Posted in Introspection, Life, Rant & Bitch, Tech Talk | 9 Comments »

  1. 9 Comments on “Bloggers Paradox : Version 2010”

  2. myOnlineID only
    Jun 14, 2010

    Your Facebook page (which people in “real life” will find whether you tell them about it or not) contains your online username. And your online username leads to your real name. It’s simply a matter of luck that most people are either too lazy, too dumb or too disinterested to follow them up.

  3. Kazzart
    Jun 14, 2010

    Yes yes , finding me on fb is a given – the average person won’t see very much at all unless I “accept” them, and even then I make good use of friend lists to customise what is displayed. If you’ll check again though, you’ll find my fb does not contain my username. It was probably the biggest of my “broken cardinal rule” examples, which I decided needed fixing. As for the reverse, searching my username does not reveal my real name.. and even if it did, I am less concerned about that direction.

  4. Kazzart
    Jun 14, 2010

    Incidentally, leaving anonymous (and by anonymous here I mean, internet-persona-anonymous) comments really doesn’t say much for a person’s character. Call me old-fashioned but it’s just one of those blogosphere courtesy things. Esp when I probably already know you. Kinda just one step up from ye old troll/hater (of which I’ve dealt with a-plenty). Tsk tsk tsk..

  5. myOnlineID only
    Jun 14, 2010

    I see, you’ve fixed it as of this afternoon. I didn’t know you could undo Facebook permalinks once chosen.

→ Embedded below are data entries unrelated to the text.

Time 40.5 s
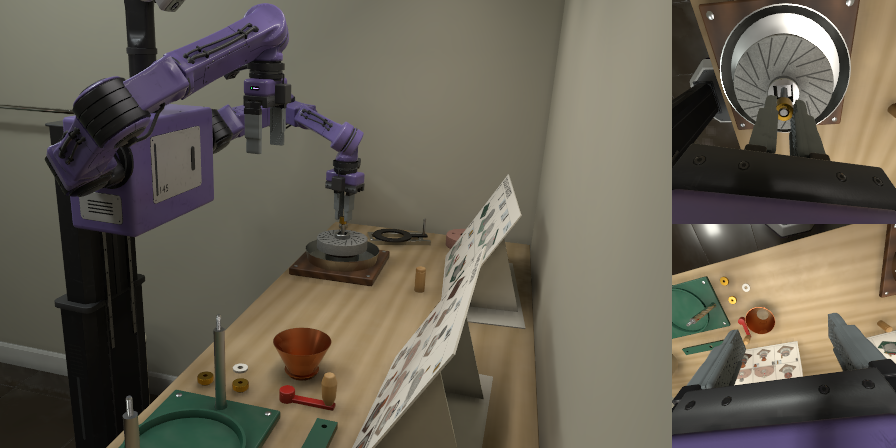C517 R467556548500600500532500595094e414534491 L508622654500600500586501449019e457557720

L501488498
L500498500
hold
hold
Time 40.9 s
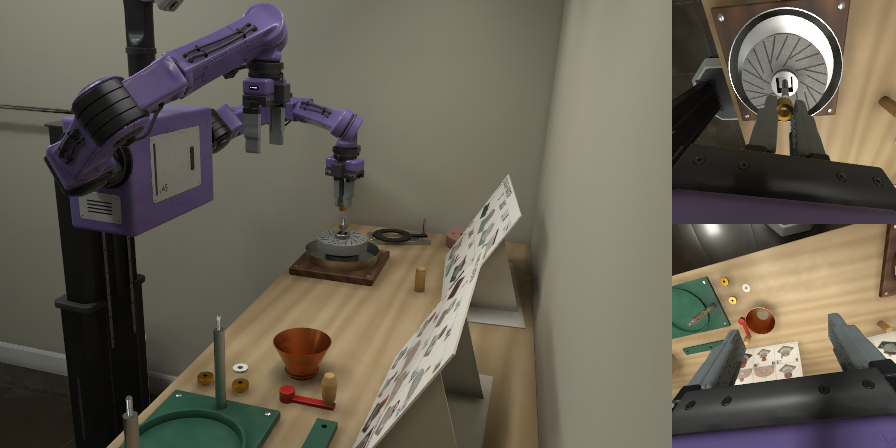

    You customise who can see what this week, until fb’s next regular re-jig of the privacy settings. Who knows what that could reveal when your carefully adjusted prefs no longer exist?

    As for the other direction, ages ago I took “top London digital agency which shall remain nameless” as a challenge. It felt quite an achievement to discover its lexicographically challenged, watery name, even though it wasn’t actually that hard!

  6. Allen McClearnen
    Jun 15, 2010

    I tried to find you on FB and could not.

  7. Allen McClearnen
    Jun 15, 2010

    FYI You know me as ‘Cylonduck’

  8. Kazzart
    Jun 16, 2010

    @myOnlineID Well now you know. As for FB privacy – unlike the masses, I’m not particularly concerned with FB privacy changes. In actual fact their privacy settings are the most advanced of any site, and in the years I’ve been using fb, no change has ever really adversely affected my settings, plus all changes have come with a fair period of warning.

    So you found my nameless digital agency. Congratulations. Would you like a gold star for the achievement?

  9. Kazzart
    Jun 16, 2010

    Hi Allen! Don’t worry about my fb – what I post there is a mere subset of what I write here, on twitter, or on YT. 🙂 And thanks btw for your kind sentiments re: that dance group situation. I do appreciate your comment. 🙂

  10. Onor
    Jun 25, 2010

    Hei Kazzart, you’re an introverted extrovert. ’nuff said.